Luminescent metal clusters have attracted great interest in current research; however, the design synthesis of Al clusters with color‐tunable luminescence remains challenging. Herein, an ...Al8(OH)8(NA)16 (Al8, HNA = nicotinic acid) molecular cluster with dual luminescence properties of fluorescence and room‐temperature phosphorescence (RTP) is synthesized by choosing HNA ligand as phosphor. Its prompt photoluminescence (PL) spectrum exhibits approximately white light emission at room temperature. Considering that halogen atoms can be used to regulate the RTP property by balancing the singlet and triplet excitons, different CdX2 (X− = Cl−, Br−, I−) are introduced into the reactive system of the Al8 cluster, and three new Al8 cluster‐based metal‐organic frameworks, {Al8Cd3Cl5(OH)8(NA)17H2O·2HNA}n (CdCl2‐Al8), {Al8Cd4Br7(OH)8(NA)16CH3CN·NA·HNA}n (CdBr2‐Al8) and {Al8Cd8I16(OH)8(NA)16}n (CdI2‐Al8) are successfully obtained. They realize the color tunability from blue to yellow at room temperature.
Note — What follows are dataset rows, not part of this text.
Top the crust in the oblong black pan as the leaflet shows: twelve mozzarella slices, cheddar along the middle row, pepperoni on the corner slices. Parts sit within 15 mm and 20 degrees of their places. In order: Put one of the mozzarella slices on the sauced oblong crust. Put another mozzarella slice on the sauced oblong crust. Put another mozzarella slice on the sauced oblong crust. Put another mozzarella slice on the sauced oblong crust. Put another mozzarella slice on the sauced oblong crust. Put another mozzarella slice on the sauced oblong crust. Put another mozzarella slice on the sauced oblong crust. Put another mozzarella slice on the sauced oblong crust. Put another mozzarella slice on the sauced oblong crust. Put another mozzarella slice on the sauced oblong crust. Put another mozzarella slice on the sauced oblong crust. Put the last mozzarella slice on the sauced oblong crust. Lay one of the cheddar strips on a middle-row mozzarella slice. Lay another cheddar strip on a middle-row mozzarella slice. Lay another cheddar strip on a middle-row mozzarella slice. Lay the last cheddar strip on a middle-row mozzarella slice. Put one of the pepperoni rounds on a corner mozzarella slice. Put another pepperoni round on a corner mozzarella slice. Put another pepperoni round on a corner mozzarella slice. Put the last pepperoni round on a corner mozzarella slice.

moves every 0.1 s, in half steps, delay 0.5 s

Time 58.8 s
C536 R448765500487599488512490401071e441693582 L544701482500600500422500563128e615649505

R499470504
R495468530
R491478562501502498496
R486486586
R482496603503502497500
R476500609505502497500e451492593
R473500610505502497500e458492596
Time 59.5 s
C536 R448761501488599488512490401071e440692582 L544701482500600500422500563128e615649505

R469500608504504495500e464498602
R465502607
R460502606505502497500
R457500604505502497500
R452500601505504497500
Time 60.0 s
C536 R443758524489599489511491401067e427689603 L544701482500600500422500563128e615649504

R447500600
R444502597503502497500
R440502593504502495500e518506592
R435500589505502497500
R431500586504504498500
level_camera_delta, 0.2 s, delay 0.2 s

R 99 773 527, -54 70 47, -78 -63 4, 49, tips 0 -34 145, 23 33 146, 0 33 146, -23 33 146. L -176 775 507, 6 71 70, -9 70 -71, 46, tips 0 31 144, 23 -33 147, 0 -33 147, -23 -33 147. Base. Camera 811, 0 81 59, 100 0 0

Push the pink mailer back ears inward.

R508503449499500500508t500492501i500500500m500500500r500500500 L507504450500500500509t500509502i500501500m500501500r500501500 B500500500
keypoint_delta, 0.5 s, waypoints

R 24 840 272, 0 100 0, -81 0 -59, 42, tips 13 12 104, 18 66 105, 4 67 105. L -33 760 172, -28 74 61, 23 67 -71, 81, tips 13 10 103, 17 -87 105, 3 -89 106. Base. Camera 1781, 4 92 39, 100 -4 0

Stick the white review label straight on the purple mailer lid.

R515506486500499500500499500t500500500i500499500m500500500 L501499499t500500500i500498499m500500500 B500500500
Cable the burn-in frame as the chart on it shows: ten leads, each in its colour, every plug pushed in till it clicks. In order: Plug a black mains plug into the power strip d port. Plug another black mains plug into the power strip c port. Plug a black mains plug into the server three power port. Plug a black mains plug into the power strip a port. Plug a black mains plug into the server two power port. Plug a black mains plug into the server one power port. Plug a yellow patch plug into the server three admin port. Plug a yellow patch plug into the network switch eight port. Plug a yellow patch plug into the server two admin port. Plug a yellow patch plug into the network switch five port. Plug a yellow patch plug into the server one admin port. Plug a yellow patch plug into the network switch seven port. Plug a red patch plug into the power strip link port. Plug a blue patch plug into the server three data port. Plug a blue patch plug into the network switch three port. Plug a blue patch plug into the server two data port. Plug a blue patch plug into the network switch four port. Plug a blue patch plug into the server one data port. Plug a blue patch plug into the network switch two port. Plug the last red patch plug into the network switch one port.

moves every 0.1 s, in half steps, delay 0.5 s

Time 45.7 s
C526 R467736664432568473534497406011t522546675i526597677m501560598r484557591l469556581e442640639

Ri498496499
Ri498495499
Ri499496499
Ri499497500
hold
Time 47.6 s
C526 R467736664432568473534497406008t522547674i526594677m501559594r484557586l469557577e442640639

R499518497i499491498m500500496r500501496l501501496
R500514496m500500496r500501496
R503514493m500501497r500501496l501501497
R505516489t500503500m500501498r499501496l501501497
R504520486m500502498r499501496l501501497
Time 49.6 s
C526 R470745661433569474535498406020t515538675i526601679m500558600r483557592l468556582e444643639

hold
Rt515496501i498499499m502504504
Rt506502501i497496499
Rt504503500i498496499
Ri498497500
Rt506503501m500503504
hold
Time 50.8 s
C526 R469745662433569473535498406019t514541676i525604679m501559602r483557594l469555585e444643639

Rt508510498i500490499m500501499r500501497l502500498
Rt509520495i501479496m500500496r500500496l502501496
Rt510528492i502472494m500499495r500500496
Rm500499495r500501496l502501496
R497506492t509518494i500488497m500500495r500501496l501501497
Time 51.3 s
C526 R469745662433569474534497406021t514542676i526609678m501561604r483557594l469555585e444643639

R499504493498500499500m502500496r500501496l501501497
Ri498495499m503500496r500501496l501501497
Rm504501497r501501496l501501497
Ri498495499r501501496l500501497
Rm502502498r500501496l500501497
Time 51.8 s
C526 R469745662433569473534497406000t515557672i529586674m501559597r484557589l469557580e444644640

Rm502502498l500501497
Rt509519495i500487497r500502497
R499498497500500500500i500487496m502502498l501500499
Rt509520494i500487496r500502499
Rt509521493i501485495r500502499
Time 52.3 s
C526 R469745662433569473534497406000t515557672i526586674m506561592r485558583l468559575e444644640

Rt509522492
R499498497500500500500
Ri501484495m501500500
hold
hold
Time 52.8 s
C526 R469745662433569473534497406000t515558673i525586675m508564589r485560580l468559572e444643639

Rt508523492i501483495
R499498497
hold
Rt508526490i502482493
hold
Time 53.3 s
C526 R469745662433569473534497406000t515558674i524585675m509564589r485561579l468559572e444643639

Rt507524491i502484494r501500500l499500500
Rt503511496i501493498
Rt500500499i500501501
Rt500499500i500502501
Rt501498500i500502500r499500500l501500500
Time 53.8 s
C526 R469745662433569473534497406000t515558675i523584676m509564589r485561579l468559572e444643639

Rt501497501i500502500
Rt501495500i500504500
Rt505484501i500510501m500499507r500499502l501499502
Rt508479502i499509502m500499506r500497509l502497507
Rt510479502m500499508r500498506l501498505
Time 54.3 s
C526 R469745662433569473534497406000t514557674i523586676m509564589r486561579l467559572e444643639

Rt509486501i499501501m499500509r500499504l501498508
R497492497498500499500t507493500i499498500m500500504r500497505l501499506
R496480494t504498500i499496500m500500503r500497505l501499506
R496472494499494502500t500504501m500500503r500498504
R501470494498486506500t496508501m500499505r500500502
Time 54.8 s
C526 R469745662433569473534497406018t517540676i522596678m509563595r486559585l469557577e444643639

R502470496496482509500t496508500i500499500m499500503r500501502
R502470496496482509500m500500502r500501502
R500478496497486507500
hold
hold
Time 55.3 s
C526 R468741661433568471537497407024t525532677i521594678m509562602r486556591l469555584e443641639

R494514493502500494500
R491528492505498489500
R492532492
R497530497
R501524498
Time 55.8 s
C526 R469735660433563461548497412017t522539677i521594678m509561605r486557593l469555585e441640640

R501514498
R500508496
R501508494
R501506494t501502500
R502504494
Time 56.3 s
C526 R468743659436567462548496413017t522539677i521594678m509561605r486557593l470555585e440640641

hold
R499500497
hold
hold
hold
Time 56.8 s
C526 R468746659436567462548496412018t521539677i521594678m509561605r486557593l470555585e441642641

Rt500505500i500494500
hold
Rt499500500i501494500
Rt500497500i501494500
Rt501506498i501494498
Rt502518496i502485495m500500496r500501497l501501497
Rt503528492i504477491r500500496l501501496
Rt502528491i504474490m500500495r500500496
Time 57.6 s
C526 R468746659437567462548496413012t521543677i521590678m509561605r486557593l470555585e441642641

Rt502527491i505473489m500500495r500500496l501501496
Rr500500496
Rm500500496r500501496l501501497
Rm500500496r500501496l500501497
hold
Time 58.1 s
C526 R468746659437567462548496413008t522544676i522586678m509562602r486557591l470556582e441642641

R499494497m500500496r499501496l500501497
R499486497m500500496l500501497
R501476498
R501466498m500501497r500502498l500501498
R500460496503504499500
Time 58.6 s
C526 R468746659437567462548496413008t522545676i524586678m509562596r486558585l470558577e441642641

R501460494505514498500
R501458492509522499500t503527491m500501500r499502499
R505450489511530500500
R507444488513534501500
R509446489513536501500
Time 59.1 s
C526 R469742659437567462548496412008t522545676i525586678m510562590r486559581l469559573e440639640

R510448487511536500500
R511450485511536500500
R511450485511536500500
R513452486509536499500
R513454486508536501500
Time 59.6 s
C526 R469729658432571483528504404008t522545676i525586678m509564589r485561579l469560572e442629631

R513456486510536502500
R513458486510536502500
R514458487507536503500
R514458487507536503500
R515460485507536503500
The origination of fluorescence and phosphorescence has also been illustrated by structure‐property analysis and theoretical calculation. This work provides new insights into the design of multicolor luminescent metal cluster‐based materials and develops advanced photo‐functional materials for multicolor display, anti‐counterfeiting, and encryption applications.
By fixing a phosphor of nicotinic acid into crystalline state, an Al8 cluster with dual luminescent properties of fluorescence and room‐temperature phosphorescence (RTP) is obtained. Introducing CdX2 into the reactive system of the Al8 cluster to regulate RTP by balancing the singlet and triplet excitons, three heterometallic Al8‐based metal‐organic frameworks are obtained. They realize the luminescent color tunability from blue to yellow.